人は過去を見て現在を見て未来を見る。
過去に通ってきた道を眺めて納得し、反省し、受け入れて、未来に向かって歩いて行く。
たくさんあるタロットカードの中で印象に残る一枚をあげるとすると、私はカップの5のカードをあげます。
これは最初に書いたそんな流れを一枚で表していると思うのです。
だけど絵柄は暗く、ぱっと見「いいカードじゃないな」と思わせるさみしいカードです。
なんかタロットカードっていえば世界とか運命の輪とか愚者とか魔術師とか、明るい絵柄がイメージとして使われること多いように思います。
でも私はこれ。
なんでかって言われると、希望があるカードだからでしょうか。
どうみても暗くてさみしくて、カードの人物はもう人生おわったような哀愁を漂わせているのに?!
そう思う方もいるでしょうが、このカードは希望があるんですよ。
この人はこれまでの自分の歩んできた道を振り返って嘆いています。
「ああ、もうなんにもいいことないし、自分がやってきたことってなんだったんだろうな」
後悔しているかもしれないし、自暴自棄になってすさんでいるかもしれないし、悲しくて悲しくてやりきれない思いをしているかもしれません。

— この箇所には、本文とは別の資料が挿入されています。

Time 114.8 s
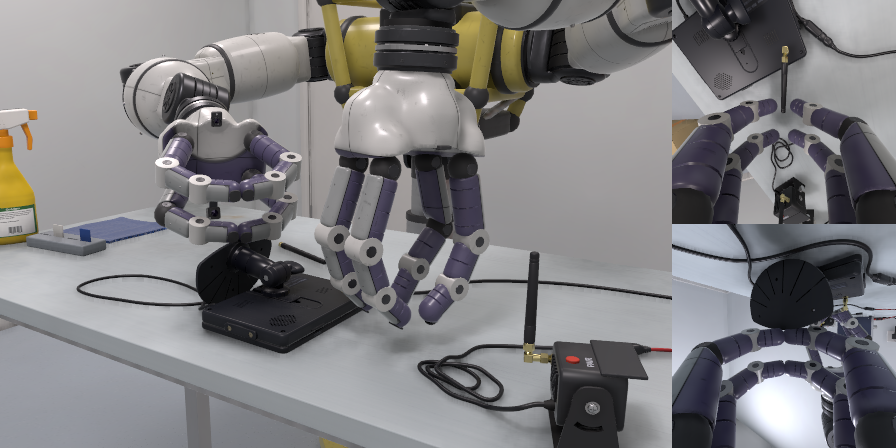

とにかくこの人は今の自分に対して憤りを感じ、自信も失い、未来に希望も持てず、これから先どうやっていったらいいんだろうと嘆き悲しむ人になっています。
いや~、これのどこに希望が?!と。
この人はもうどうしたらいいかわからなくなってる自分のことで精一杯で、まわりを見る余裕がありません。
実際この人がこれまでの人生で手にした数々の経験や知識、技能、人間関係、宝物やアイテムなどが足下に転がっています。
崩れてしまった。
やっぱり終わってるじゃん。
だけど5つあるカップのうち2つはまだ残っているんです。
完全に終わっていない。
本当に必要な物だけが残されて、今も輝いて光りを放っているんです。
この人はそれに気づいてないからいつまでも嘆いているだけなんです。
そして後方には明日へ続く道もちゃんと用意されています。
川には橋がかかり、目指す場所への道はしっかりと続いています。
これからの展望はもちろんこの人次第でいかようにもかわりますが、決して悲観するような未来ではないんです。
要はこの人が気づくか気づかないかの話なんです。
世の中の大半ってこれに尽きると思うんです。
目の前にもたくさんヒントや気づきが用意されているんだけど、それだと気づかないでスルーして堂々巡りがあるわけで。
アンテナが鋭い人はそれだとキャッチして上手に進んでいける。
みんなどんなときもそのようでありたいと思うけれど、なかなかそうもいきません。
人は前向きになれないときはだいたい「下」を向いてます。
下を向くと視野が狭くなり、遠くを見れなくなります。
ほんのちょっと視線をずらして顔を上げてみたり、まわりを見渡してみたり、それが突破口になったり、今の自分を再確認するきっかけになったりします。
カードの人物に残された輝くカップは2つ。
ちょうど両手に持てる数です。
もしかしたら5つは持ちきれなくて落としたものだったのかもしれません。
この人は実は欲深い人で、持てない量なのに「絶対持って行くんだ!」とせっせ、せっせと積み上げて無理をしたのかもしれません。
一部は失いました。
だけど両手でしっかり持てる数が残り、それはその人にとって大事な中身が入っているものであり、それを持って心機一転歩いていくんだよって教えてくれてるんです。
必要なものは何か。
要らないものは何か。
それは思考であり物でありつながりすべてにおいてです。
それが整理できたら、もう一回はじめようって背中をおしてくれる力がわいてくる気がします。
だからこのカードは希望ですよ、絶対。